Research
Recently, the field of immune regulation has become more expansive and tremendously complex. The balance between immunity and tolerance determines the outcome of many human diseases such as infection, autoimmunity and cancer. During the last decade a unique active mechanism of immune suppression by a dedicated population of so-called regulatory T (Treg) cells has become the focus of intensive investigation. The understandings of molecular suppressor function of Treg cells and the cellular interaction between Treg cells and other immune cell populations lie at the heart of immune regulation. Recent advances have made Treg biology a fascinating research field amenable to mechanistic dissection. Below, I outline the ongoing and future research projects in the lab that aim to identify the molecular determinants of differentiation and function of Treg cells. Ultimately, we hope to gain insight into the complex biology of these cells, including the maintenance of immunological tolerance to “self” and the regulation of immune responses to pathogens, commensals, and tumors.

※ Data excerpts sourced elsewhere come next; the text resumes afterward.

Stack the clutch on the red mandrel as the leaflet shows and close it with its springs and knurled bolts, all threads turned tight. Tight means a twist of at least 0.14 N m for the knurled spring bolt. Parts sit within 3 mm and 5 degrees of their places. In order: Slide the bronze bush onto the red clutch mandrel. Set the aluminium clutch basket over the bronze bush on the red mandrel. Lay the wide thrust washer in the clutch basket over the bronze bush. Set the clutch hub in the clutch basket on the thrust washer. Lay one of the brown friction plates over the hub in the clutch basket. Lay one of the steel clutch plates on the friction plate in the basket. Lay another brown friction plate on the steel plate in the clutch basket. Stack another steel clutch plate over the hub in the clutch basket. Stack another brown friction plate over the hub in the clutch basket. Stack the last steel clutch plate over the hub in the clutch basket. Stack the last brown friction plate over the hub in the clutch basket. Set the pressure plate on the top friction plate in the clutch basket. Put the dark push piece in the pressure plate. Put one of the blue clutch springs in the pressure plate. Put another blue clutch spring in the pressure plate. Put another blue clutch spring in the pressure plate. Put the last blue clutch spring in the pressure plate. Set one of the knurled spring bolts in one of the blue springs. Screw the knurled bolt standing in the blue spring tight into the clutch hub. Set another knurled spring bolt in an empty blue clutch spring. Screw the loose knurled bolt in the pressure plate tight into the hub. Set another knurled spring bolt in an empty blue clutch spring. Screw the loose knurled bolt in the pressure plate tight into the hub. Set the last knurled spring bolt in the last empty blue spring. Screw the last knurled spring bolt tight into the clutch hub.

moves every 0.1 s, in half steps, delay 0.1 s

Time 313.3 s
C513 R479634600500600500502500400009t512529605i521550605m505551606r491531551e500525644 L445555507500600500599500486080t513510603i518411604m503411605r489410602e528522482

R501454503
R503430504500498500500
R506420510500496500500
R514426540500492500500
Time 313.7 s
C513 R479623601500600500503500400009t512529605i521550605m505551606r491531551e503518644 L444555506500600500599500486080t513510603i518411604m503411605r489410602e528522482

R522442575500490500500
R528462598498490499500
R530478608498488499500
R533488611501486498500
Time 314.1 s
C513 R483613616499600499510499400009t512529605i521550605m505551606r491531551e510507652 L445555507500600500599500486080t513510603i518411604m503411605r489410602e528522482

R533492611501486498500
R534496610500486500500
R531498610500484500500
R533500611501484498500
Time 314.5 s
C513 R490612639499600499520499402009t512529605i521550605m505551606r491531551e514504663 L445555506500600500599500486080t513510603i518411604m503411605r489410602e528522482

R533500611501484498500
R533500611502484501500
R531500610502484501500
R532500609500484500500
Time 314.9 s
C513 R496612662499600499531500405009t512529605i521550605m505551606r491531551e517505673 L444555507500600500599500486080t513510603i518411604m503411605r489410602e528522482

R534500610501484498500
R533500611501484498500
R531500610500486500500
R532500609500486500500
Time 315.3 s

1. Identification of miRNAs crucial for mediating Treg cell biology in healthy and diseased mice
Several thousands genes are differentially expressed in Foxp3+ Treg cells, including a subset of non-coding small regulatory microRNA (miRNA), some of which are directly regulated by Foxp3 suggesting a role for miRNA-mediated regulation of gene expression in Treg cell differentiation, maintenance or function. Catastrophic consequences and the development of complex disease phenotypes in mice harboring Treg cells devoid of miRNA suggested miRNAs control multiple facets of Treg cell biology (Fig.1).
Fig.1) miRNA deficient Treg cells are impaired in homeostasis and function.
Fig.2) miR155 confers Treg cell competitive fitness.
and miR-146a (Fig.3). Currently, in addition to two aforementioned miRNAs, we have established several mouse models with deletion or overexpression of miRNAs over-represented or under-represented in Treg cells. By employing genetic, biochemical, immunological approaches and whole animal experimentation, we aim to identify the function role of individual miRNA in Treg cells vs effector T cell populations. Moreover, we are interested in further characterizing miRNA expression profiles in Treg cells isolated from different tissues in unmanipulated mice as well as in mice suffering different pathologies. We want to understand how miRNAs themselves are regulated in response to different environmental cues. Ultimately, we hope to elucidate how such regulation of miRNA expression impacts their respective targets and how the dynamic miRNA-dependent regulation enforces Treg cell functionality in diverse disease settings.
Fig.3) miR-146a maintains Treg cell identity and their suppression function in responses to type I inflammation.
2. Elucidating molecular and cellular mechanisms by which Treg cells employ to control type I inflammation
Recent studies revealed that the expression of Th lineage-specific transcription factors in Treg cells is crucial for Treg cell-mediated control of corresponding immune responses in particular tissue and inflammatory settings. Our analysis of the role of miR-146a and SOCS1 in Treg cell-dependent Th1 regulation have further extended this concept and demonstrated that both lack of Stat1 and unrestrained Stat1 activation in Treg cells would result in a similar breakdown of immunologic tolerance (Fig.4). These results suggest that Treg cell-mediated suppression of a given Th-specific immunopathology is depending upon an optimal range of activation in corresponding Th-lineage specific transcription factors. One fundamental question that remained is how Treg cells control Th1 responses. At the molecular level, we are interested in identifying important effector molecules and signalling pathways underlying Treg cell-mediated Th1 regulation. At the cellular level, we hope to understand the complex interplay between Treg cells, effector T cells and other immune cells in the surrounding environment specifically in a type I inflammatory setting. Moreover, IFNg-mediated Th1 responses and Treg cells have been associated with inflammation in many clinical settings such as infection (e.g., T. gondii), autoimmune diseases (e.g., multiple sclerosis and rheumatoid arthritis), tumors, organ transplantation and tumor. Through our study, we hope to establish the foundation for the future development of means to manipulating Treg and T effector cell function for better treatment in human patients.
Fig.4) The level of Stat1 activation in Treg cells dictates their ability to control Th1 responses.